When you think about highly-precise actuators, stepper motors probably aren’t the first device that comes to mind. However, as [Diffraction Limited]’s sub-micron capable micro-manipulator shows, they can reach extremely fine precision when paired with external feedback.
The micro-manipulator is made of a mobile platform supported by three pairs of parallel linkages, each linkage actuated by a crank mounted on a stepper motor. Rather than attaching to the structure with the more common flexures, these linkages swivel on ball joints. To minimize the effects of friction, the linkage bars are very long compared to the balls, and the wide range of allowed angles lets the manipulator’s stage move 23 mm in each direction.
To have precision as well as range, the stepper motors needed closed-loop control, which a magnetic rotary encoder provides. The encoder can divide a single rotation of a magnet into 100,000 steps, but this wasn’t enough for [Diffraction Limited]; to increase its resolution, he attached an array of alternating-polarity magnets to the rotor and positioned the magnetic encoder near these. As the rotor turns, the encoder’s local magnetic field rotates rapidly, creating a kind of magnetic gear.
A Raspberry Pi Pico 2 and three motor drivers control this creation; even here, the attention to detail is impressive. The motor drivers couldn’t have internal charge pumps or clocked logic units, since these introduce tiny timing errors and motion jitter. The carrier circuit board is double-sided and uses through-hole components for ease of replication; in a nice touch, the lower silkscreen displays pin numbers.
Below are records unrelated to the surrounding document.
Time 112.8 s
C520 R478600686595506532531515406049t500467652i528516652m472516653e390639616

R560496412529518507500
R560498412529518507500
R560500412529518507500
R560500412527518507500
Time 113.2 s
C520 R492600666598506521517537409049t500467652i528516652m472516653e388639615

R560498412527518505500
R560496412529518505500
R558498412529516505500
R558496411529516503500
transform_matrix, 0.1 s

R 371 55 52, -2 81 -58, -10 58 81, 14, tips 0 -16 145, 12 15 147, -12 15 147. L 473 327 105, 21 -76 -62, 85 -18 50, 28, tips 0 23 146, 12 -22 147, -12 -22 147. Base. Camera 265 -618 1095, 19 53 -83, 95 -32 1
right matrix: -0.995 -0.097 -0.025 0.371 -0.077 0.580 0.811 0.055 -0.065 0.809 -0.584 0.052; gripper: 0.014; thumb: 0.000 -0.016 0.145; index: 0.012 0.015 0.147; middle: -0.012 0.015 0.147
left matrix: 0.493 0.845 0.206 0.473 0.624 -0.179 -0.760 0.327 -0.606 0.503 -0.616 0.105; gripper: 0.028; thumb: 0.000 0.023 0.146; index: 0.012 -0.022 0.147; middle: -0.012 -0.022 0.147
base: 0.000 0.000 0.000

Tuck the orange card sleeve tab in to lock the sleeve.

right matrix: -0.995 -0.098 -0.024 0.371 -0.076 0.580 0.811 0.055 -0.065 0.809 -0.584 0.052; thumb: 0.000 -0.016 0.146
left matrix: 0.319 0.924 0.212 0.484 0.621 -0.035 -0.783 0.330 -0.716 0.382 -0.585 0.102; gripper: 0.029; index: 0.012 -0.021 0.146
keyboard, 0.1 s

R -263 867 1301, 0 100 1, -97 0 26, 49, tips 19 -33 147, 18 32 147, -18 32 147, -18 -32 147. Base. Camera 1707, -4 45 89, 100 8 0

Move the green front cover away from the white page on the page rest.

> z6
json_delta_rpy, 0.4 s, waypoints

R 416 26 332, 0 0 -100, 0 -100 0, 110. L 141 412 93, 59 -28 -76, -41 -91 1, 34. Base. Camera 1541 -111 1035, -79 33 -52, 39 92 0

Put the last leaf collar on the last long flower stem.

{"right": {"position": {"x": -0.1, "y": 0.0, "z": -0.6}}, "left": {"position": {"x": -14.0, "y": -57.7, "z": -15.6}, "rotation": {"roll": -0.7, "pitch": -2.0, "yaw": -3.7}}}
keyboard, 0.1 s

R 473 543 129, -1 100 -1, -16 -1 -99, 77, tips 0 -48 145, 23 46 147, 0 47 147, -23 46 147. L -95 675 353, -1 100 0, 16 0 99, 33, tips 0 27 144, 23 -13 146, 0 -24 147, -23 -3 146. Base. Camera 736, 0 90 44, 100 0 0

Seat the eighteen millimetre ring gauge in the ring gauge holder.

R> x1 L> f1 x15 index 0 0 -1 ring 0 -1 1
To test the manipulator’s capabilities, [Diffraction Limited] used it to position a chip die under a microscope. To test its accuracy and repeatability, he traced the path a slicer generated for the first layer of a Benchy, vastly scaled-down, with the manipulator. When run slowly to reduce thermal drift, it could trace a Benchy within a 20-micrometer square, and had a resolution of about 50 nanometers.
He’s already used the micro-manipulator to couple an optical fiber with a laser, but [Diffraction Limited] has some other uses in mind, including maskless lithography (perhaps putting the stepper in “wafer stepper”), electrochemical 3D printing, focus stacking, and micromachining. For another promising take on small-scale manufacturing, check out the RepRapMicron.
Thanks to [Nik282000] for the tip!
I watched this video the other day. Such a cool and impressive design!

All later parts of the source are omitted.